"Lho Kak, Jaka mau dibawa ke mana?"
Baru saja selesai mencuci jaket milik Heaven, Zia sudah dibuat bingung dengan tingkah cowok itu. Tidak salah lagi, tampaknya Heaven masih berniat ingin menghukum Jaka.
"Kak, jangan dihukum kasian!" Zia berjalan cepat menyamai langkah Heaven menuju ruang tengah.
"Diem, jangan ikut-ikutan. Ini masalah cowok, Joko harus terima konsekuensinya! Enak aja main kencingin jaket gue!"

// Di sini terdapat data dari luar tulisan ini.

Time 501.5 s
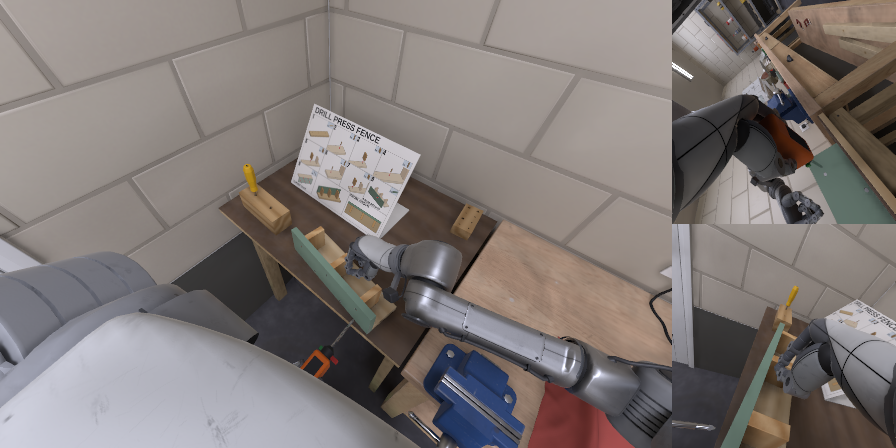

Sesampainya di ruang tengah, Heaven berhenti di depan sofa yang tertata rapi di tengah ruangan. Sorot mata tajam cowok itu masih tertuju pada Jaka yang sudah diletakkan di lantai.

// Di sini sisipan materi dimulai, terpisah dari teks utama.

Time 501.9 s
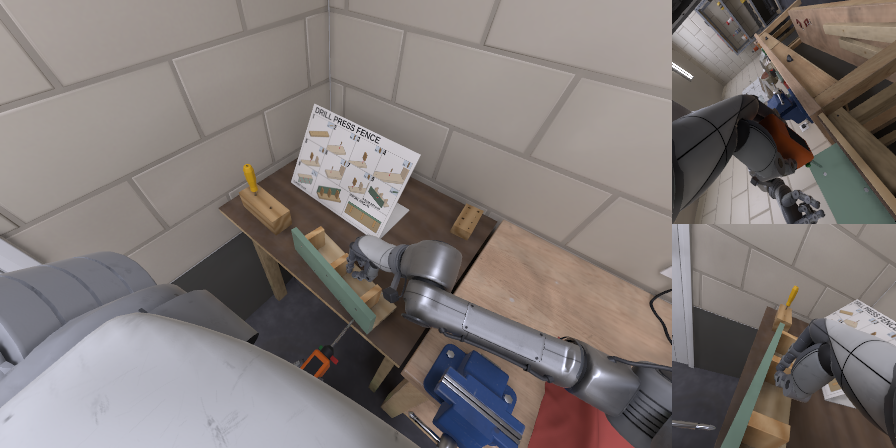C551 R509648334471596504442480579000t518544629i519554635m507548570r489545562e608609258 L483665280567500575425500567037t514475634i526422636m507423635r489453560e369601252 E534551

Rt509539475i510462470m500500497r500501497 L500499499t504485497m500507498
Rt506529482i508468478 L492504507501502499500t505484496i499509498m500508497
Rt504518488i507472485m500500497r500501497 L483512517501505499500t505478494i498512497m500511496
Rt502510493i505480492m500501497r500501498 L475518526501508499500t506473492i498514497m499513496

"Apa lo, nggak usah sok imut! Jangan karena lo kucingnya cewek gue, terus lo bisa seenaknya kencingin jaket gue. Nggak semudah itu gue bakal maafin lo, pantat kebo!" Heaven mendelik, tidak peduli dengan raut wajah Jaka yang begitu ketakutan.
"Kak, udahlah jangan dihukum gitu, kasian dia. Tinggal maafin aja kenapa sih!" Melihat Jaka yang sedang dalam bahaya, Zia kembali mencoba membujuk Heaven agar menghentikan apa yang ingin dia lakukan.

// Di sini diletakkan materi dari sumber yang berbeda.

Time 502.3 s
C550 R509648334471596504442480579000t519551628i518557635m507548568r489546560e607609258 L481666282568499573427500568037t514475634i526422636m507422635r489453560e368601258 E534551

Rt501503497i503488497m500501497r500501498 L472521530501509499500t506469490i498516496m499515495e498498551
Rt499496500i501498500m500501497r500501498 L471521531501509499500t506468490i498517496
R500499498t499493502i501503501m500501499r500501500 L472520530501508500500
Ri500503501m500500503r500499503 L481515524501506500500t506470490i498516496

"Maaf? Enak aja, kucing sialan kayak Joko itu udah seharusnya dapet hukuman, biar sadar!" ucap Heaven.
"Jaka udah sadar kok kalo dia salah, nggak perlu dihukum lagi!" bela Zia. "Liat tuh, Jaka lagi minta maaf sama Kak Heaven."
Zia menunjuk ke arah kucingnya. Entah apa yang sedang dilakukan Jaka. Jika dilihat dari gerakan tangannya, sepertinya Jaka sedang mencoba meminta maaf pada Heaven.
"Apa lo hah? Mau minta maaf? Dah terlambat, gue udah terlanjur kesel sama lo!"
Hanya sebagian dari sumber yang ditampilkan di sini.